Le 25 ceci: "un des signes de la cohérence, c'est la constance. chaque ambiguité, pensée comme une habileté tactique, prépare l'échec stratégique, par illisibilité et manque de crédibilité."

Pardonnez le radotage, mais entretemps on aura pu lire dans la presse ceci: "La social-démocratie est un modèle périmé", "Pourquoi ? Parce qu’il faut un Etat préventif qui change les rapports de force et non pas, comme dans la social-démocratie, un Etat secouriste qui ne remet pas en cause le système." Un malheur n'arrivant jamais seul, ceux qui étaient visés se sont empressés de se saisir de ce nouveau joujou à polémique qu'est devenu le vocable "social-démocratie" pour l'agiter en tous sens. Vocable qu'on aura d'ailleurs qualifié ici de "facilité de langage", il ne s'agit donc pas ici de gloser sur des exégèses terminologiques, mais de pointer le symptôme que ce type de sortie représente.

S'il fallait un exemple d'imprécision, d'inconstance, et de confusion, on l'a. S'il fallait une prise de position dictée par la tactique et la conjoncture, on l'a aussi. Et une cacophonie artificiellement construite (comme je le disais à Julien Dray), itou.

Inconstance parce que celle qui fait ces déclarations a toujours plaidé pour le réformisme, vanté le modèle suédois, et signé la motion de Gérard Collomb. Ceux qui ont participé à la campagne 2007 savent l'épreuve que représentent ces embardées idéologiques, qui vous obligent à rétropédaler plus souvent qu'à avancer, et qui finissent par vous inciter à ne plus vous engager sur rien sous peine d'être contredit le lendemain. Ces méthodes de campagne ne peuvent qu'annoncer l'éventuelle méthode de travail pour le parti: il n'est que de penser à l'inconfort de ceux des signataires de la motion E qui croyaient pouvoir se dire sociaux-démocrates pour se convaincre qu'elle n'est pas souhaitable.
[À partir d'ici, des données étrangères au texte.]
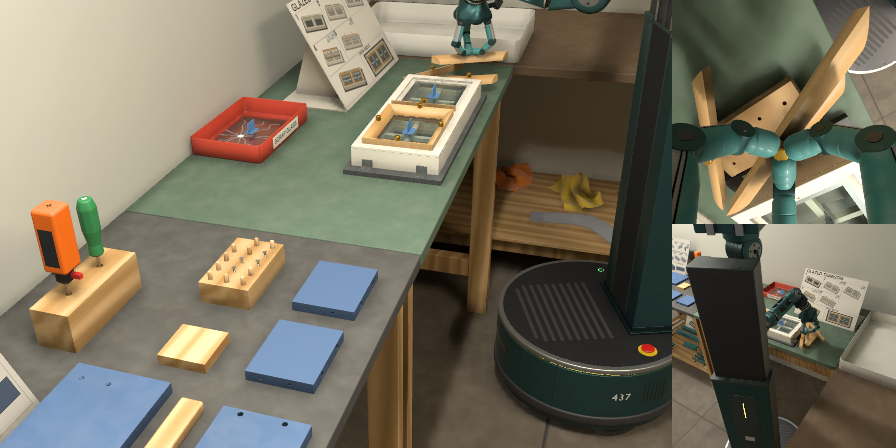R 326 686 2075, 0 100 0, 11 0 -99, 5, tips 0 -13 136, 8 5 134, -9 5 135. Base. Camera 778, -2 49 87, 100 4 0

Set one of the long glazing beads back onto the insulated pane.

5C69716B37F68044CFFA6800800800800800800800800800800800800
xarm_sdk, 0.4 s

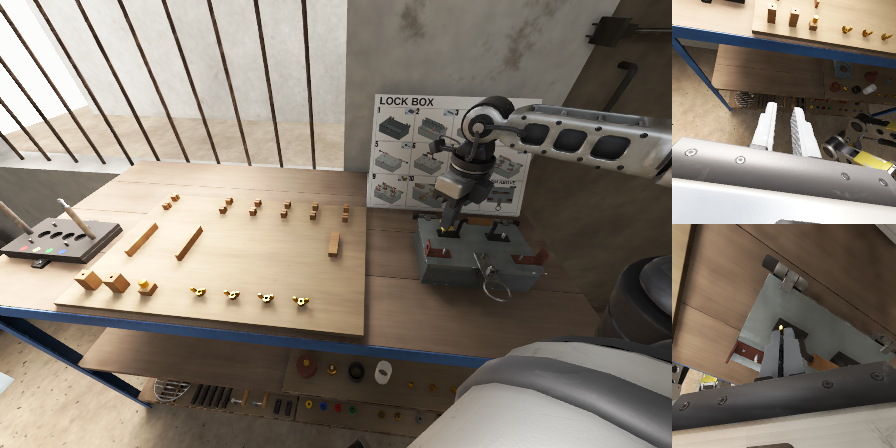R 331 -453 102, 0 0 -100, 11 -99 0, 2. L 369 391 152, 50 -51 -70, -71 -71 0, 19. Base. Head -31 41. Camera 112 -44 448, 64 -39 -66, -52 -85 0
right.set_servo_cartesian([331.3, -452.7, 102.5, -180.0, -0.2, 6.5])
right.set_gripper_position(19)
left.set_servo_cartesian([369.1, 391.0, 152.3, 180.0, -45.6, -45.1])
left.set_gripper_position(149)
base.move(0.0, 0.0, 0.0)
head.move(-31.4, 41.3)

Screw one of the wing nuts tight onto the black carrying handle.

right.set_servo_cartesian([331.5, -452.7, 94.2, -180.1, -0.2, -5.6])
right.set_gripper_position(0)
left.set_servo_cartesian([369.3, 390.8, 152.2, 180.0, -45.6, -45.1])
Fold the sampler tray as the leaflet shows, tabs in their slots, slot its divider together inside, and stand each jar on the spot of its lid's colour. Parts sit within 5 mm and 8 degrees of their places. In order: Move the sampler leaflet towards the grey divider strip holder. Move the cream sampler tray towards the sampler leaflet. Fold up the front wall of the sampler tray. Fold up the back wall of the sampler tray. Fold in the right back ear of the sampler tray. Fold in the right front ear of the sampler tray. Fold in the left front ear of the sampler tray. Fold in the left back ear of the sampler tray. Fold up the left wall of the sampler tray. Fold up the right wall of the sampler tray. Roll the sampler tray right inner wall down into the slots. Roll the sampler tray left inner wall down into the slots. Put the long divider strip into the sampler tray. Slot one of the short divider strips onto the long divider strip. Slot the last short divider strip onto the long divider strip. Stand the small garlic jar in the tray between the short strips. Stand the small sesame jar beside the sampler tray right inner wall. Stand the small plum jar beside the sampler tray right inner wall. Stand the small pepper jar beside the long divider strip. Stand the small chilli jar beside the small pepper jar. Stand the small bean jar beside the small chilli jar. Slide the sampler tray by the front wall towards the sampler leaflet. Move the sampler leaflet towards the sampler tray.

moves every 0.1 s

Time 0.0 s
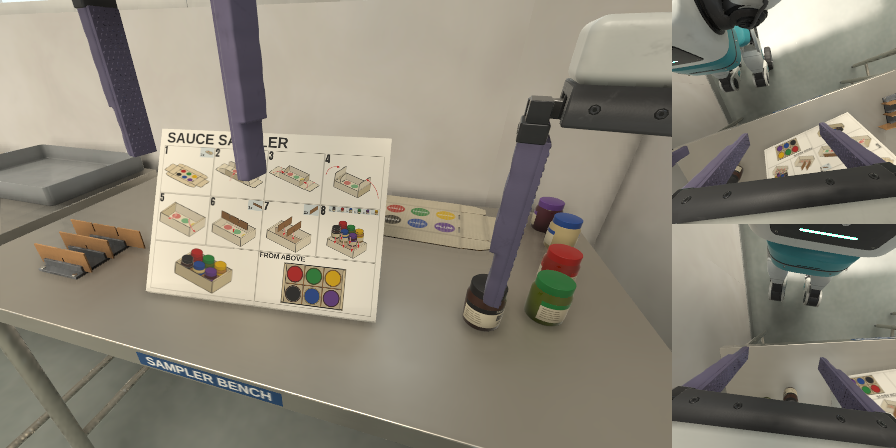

Imprécision et confusion parce que passés les mots fracassants ("périmé"), l'explication qui suit sur l'Etat préventif est beaucoup moins nette. En effet, s'il faut situer la social-démocratie par rapport au socialisme, c'est dans le rôle dévolu à l'Etat que se trouveront les différences. L'action publique y est conçue comme organisatrice plutôt qu'interventionniste, elle y ordonne l'économie plus qu'elle ne l'administre, cherche à réglementer plutôt qu'à s'ingérer. Le fait qu'historiquement la social-démocratie ait aussi construit l'Etat providence pour répondre aux besoins premiers que sont la santé, l'éducation, ou les retraites, ne permet pas de réduire cette vision à un simple secourisme.
Surtout si c'est pour l'opposer à une volonté "préventive qui change les rapport de force", au fait d'"obliger les entreprises qui font des bénéfices à rembourser tous les fonds publics afin de stopper les délocalisations et les licenciements", (sic, il faudrait enfin arriver à dire cela correctement) ou de "faciliter des compromis sociaux entre salariés et employeurs": difficile d'instituer ces propositions en "nouveau modèle" "avec une lucidité radicale". Elles ressemblent en fait furieusement au "modèle périmé", et figurent d'ailleurs aussi dans la motion A. Comme elles figuraient dans le "pacte présidentiel" de... DSK en 2006. L'intitulé a été repris en 2007, et les propositions avec. On remarquera donc en passant que la contribution de DSK a la campagne 2007 fut consistante sur le fond, lui donnant justement sa facture... social-démocrate.
Bref, le problème avec la social-démocratie n'est ni sa soi-disante péremption ni un problème de copyright, c'est surtout son manque de travail pour trouver un vocable neuf.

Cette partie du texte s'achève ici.